On the local front, citing bad publicity as well as lack of any
justification for the policy, Las Vegas Metro police this week suspended
their "administrative traffic checkpoints" in the riverfront casino town of
Laughlin.
Beneath the gentle-sounding name, Metro spokesman Capt. Mike Ault
describes what confronted a motorist who ran into one of these "Papers,
please!" checkpoints south of Las Vegas, admitting the military style of
the roadblocks -- complete with officers in green fatigues and snarling
dogs -- "looked bad." Though future checkpoints have not been ruled out.
That would be up to the U.S. Supreme Court, and the further good news
this week came on that front, as the high court announced it will take up
an Indianapolis case turning on whether police can randomly stop motorists
to search for illegal drugs.
The Midwestern city began its "narcotics checkpoints" in the summer of
1998. A predetermined number of cars were pulled over at one time and
drivers were asked to show police their licenses and registration while
dogs walked around the parked cars for about three minutes, sniffing for
drugs.
In the program's first four months, police conducted six roadblocks in
high-crime areas and stopped 1,161 vehicles. The stops led to 104 arrests,
55 of them on drug-related charges.
Kenneth Falk, the Indiana Civil Liberties Union lawyer representing two
men who challenged the police practice, points out that once such searches
are allowed in a random hunt for drugs, it won't be long before cops are
pulling drivers out of their cars for failing to make child-support
payments.
The Fourth Amendment supposedly restricts searches to cases where
authorities have "probable cause" to suspect a specific crime; the courts
have long required police to obtain court warrants to detain drivers for
longer than it takes to write up a citation for a minor traffic offense.
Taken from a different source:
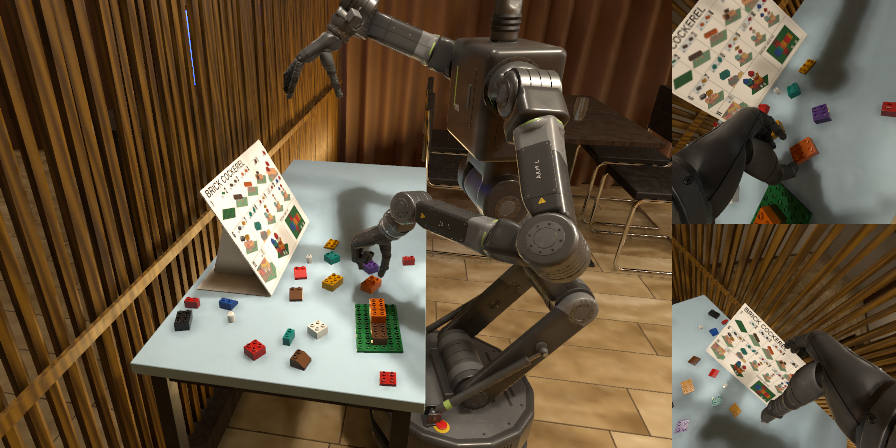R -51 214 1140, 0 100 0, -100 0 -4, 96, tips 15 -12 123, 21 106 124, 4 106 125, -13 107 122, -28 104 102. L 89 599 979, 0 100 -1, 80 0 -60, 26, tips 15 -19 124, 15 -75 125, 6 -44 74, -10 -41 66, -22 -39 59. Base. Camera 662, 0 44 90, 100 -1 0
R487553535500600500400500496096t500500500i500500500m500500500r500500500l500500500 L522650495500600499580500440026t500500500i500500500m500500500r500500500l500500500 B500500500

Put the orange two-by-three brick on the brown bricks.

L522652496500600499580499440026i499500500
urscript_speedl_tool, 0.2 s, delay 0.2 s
The problem is that in recent years, the nation's highest court has
allowed the camel's nose under the tent, authorizing "sobriety checkpoints"
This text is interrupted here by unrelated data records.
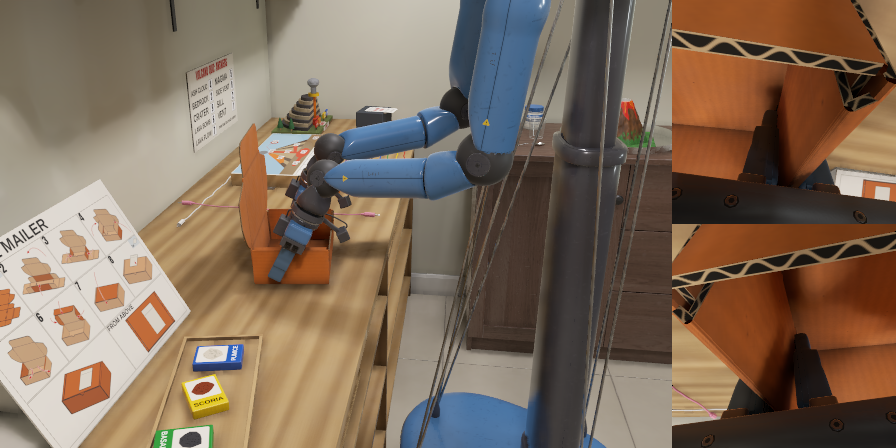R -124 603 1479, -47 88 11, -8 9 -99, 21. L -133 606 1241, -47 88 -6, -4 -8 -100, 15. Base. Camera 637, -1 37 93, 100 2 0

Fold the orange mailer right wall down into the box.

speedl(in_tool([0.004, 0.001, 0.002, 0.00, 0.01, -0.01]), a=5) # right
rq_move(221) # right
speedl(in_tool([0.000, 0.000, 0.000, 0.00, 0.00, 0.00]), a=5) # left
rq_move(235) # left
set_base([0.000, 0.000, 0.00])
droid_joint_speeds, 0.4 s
aimed at randomly detecting inebriated motorists, as well as "border
roadblocks" (some now operating hundreds of miles from the border) to track
down illegal immigrants.
The 7th U.S. Circuit Court of Appeals ruled the checkpoints used by
Indianapolis are different. If Indianapolis authorities had reason to
believe a terrorist were driving toward the city in a car packed with
dynamite, they could block all roads and stop thousands of drivers "without
suspecting any one of them of criminal activity," the appeals court said.
"But no such urgency has been shown here."
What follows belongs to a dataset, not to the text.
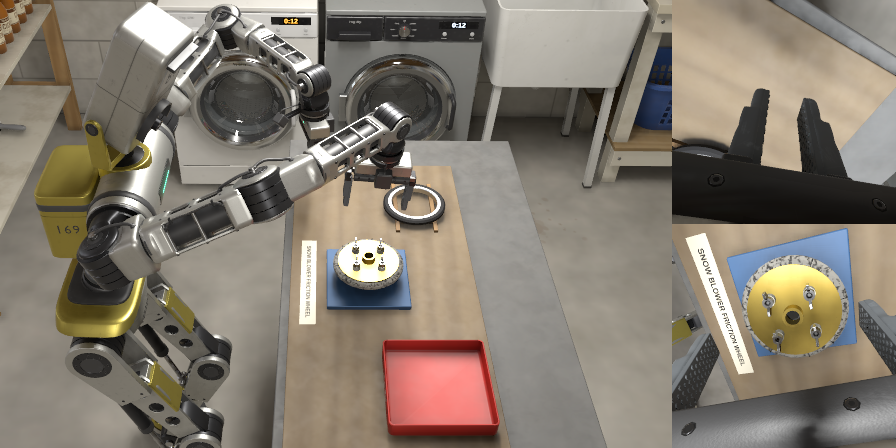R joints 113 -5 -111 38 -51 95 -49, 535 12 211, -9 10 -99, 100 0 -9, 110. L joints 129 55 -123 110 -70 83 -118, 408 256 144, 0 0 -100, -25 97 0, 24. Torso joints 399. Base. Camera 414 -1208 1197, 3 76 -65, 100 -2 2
Well ... OK. But in the end, such hair-splitting only leaves police and
drivers both uncertain of what's proper.
Even in the Indianapolis case, the appeals court said the trial judge
might find another reason to uphold the checkpoint program, musing, "The
high hit rate of Indianapolis' roadblock scheme suggests ... areas of the
city in which drug use approaches epidemic proportions. If so, the
roadblocks may be justified."
Really? Even if every charge led to a conviction, would anyone be shocked
to learn that 5 percent of drivers in an urban area are using illegal drugs
of one kind or another? And does that really justify suspending the rights
of the other 95 percent?
In a participatory democracy, where defendants are guaranteed a trial by
a randomly-selected jury of their peers -- a system purposely designed to
render convictions impossible under any law opposed by as little as 10
percent of the people -- the court could just as well have suggested that
this "hit rate" demonstrates that winning drug-charge convictions before
random juries in such jurisdictions may be prima facie impossible, and that
this whole attempt at a new Prohibition would thus be better off abandoned.
At any rate, the continuing parade of such cases, in which citizens'
rights depend on an interpretation by local police of whether the offense
in question could represent an "immediate" or "urgent" danger to the
driving public, demonstrates what a Pandora's box the court opened with its
1989 "drunk-driving roadblock" decision.
As is so often the case, this "little exception" to the Fourth Amendment
has already been stretched wide enough to drive a Peterbilt through.
Instead of splitting hairs, the Supreme Court should now revisit that 1989
decision, close the loophole, and return Americans to the way things are
supposed to work in a free country: unless police have probable cause to
suspect us of some specific crime, we remain "secure in our person, houses,
papers, and effects, against unreasonable searches and seizures" -- even in
our cars.
The case is Indianapolis vs. Edmond, 99-1030.